Coltelli in ceramica o acciaio

Coltelli in ceramica o acciaio

Coltelli in ceramica o acciaio: quali sono le differenze tra coltelli in ceramica e acciaio. Affilatura, filo della lama, vantaggi e svantaggi. Opinioni e cosa valutare prima dell’acquisto.


Se vuoi scegliere dei nuovi coltelli da cucina, tra i quesiti che dovrai rispondere, c’è questo: meglio scegliere coltelli in ceramica o acciaio? Se si tratta dei coltelli da usare per i tuoi commensali (quelli da portare in tavola per le cene in famiglia e gli ospiti) la differenza conta quanto l’estetica. Se, al contrario, si tratta di coltelli da cucina, allora dovrai fare più attente valutazioni.

Coltelli in ceramica: vantaggi e svantaggi

Parto subito con una panoramica generale segnalato i vantaggi e gli svantaggi per chi sceglie coltelli in ceramica.
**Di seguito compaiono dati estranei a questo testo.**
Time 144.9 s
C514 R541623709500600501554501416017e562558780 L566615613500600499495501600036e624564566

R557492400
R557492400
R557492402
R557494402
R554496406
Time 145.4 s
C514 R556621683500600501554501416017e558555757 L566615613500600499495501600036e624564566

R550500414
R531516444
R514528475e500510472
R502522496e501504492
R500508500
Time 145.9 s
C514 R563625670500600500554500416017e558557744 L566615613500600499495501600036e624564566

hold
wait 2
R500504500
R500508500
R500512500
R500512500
Vantaggi:

  1. Sono leggeri
  2. Offrono un taglio molto sottile
  3. Non perdono (quasi) mai il filo della lama
  4. Sono maneggevoli
  5. Si possono lavare in lavastoviglie

Svantaggi:

  1. Se cadono a terra si rompono
  2. Non sono adatti per tagliare alimenti particolarmente duri (la scorza di un’anguria, la buccia della zucca, carni semi-congelate…)
  3. A parità di qualità, costano più dei coltelli in acciaio
  4. Al momento della scelta devi valutare bene il manico

Per il “contro” segnalato al punto due, ti faccio presente che sarai obbligato a tenere in casa anche un buon coltello da cucina in acciaio, magari il classico trinciante.

Tra i finti vantaggi che si leggono online, quando si prova a cercare i pro e i contro dei coltelli in ceramica, figura il tema dell’ossidazione.
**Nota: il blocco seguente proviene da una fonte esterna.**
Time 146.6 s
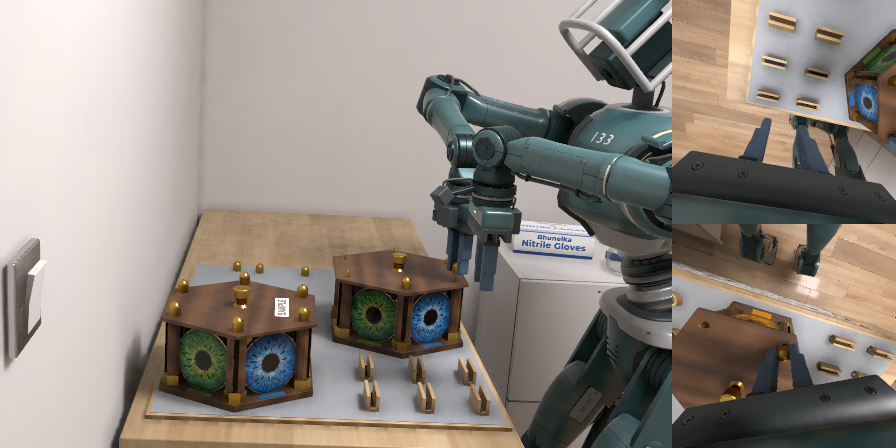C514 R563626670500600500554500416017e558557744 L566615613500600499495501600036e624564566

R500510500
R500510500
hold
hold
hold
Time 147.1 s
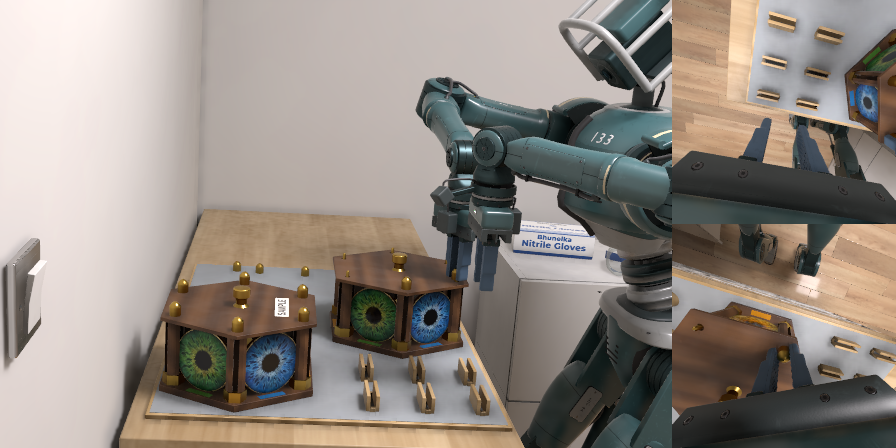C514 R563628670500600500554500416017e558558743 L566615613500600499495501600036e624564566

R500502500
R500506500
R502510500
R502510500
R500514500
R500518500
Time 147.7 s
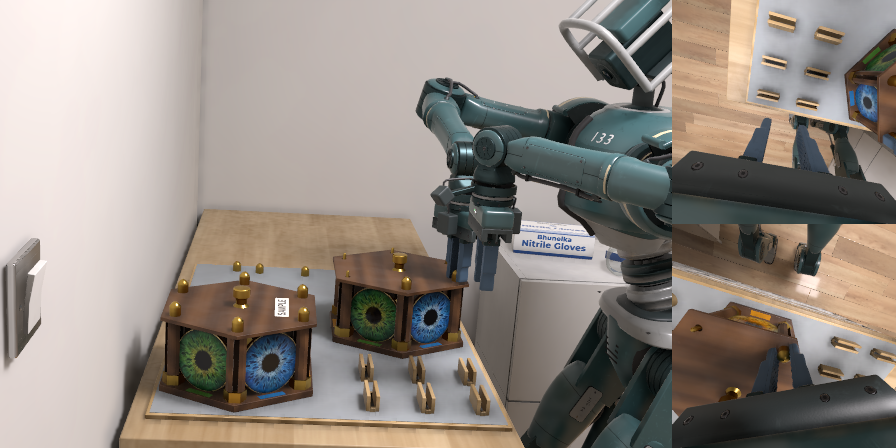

L’ossidazione del cibo è un fenomeno inevitabile, avviene quando un alimento è particolarmente sensibile alla presenza di ossigeno (come la verdura fresca e alcune carni) e quindi si deteriora. L’aria fa “invecchiare più velocemente” quel determinato cibo. In alcuni blog si legge che tagliare gli alimenti con il coltello di ceramica ne previene l’ossidazione. Niente di più falso! Per prevenirne l’ossidazione, dopo il taglio dovrai conservare l’alimento sottovuoto. La ceramica non vanta proprietà antiossidanti e lo strumento che si usa per tagliare il cibo è del tutto indifferente per la conservazione dello stesso.
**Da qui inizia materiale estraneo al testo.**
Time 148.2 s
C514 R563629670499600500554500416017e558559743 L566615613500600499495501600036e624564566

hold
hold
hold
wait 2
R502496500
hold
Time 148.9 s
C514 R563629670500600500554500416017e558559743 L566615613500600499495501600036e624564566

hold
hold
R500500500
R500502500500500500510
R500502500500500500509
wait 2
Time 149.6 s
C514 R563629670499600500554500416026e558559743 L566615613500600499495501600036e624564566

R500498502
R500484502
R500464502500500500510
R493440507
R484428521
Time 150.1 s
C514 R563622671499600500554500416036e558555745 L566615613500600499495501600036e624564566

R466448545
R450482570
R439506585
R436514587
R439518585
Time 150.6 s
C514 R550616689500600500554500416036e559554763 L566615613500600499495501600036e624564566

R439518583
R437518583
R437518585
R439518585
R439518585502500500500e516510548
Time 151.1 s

Come scegliere i coltelli in ceramica

Sempre tra i contro, in ultima analisi ti ho invitato a valutare il manico. Il manico di un coltello è importante quasi quanto la lama. Deve essere comodo, offrire una presa sicura e soprattutto deve essere longevo e affidabile. Per i coltelli d’acciaio vi sono manici in legno, impugnature in plastica o in acciaio!

Per il coltelli in ceramica bisogna accontentarsi della plastica ma prestare attenzione sia nella scelta che nell’utilizzo. Negli ultimi tempi si stanno diffondendo coltelli in ceramica con manico in legno, in questo caso la ceramica non potrà essere lavata in lavastoviglie. Come premesso, non usare il coltello in ceramica per tagliare alimenti molto duri, non solo rischi di rovinare il filo della lama o spezzare la lama, rischi inoltre di estrarre l’anima della lama dalla sua impugnatura. Questo può avvenire anche con i migliori coltelli in ceramica.

Lama nera o bianca?
Non cambia nulla, purché sia ceramica ad alta densità. Alcuni produttori tendono a offrire coltelli in ceramica nera che hanno subito un trattamento per migliorare le performance del materiale.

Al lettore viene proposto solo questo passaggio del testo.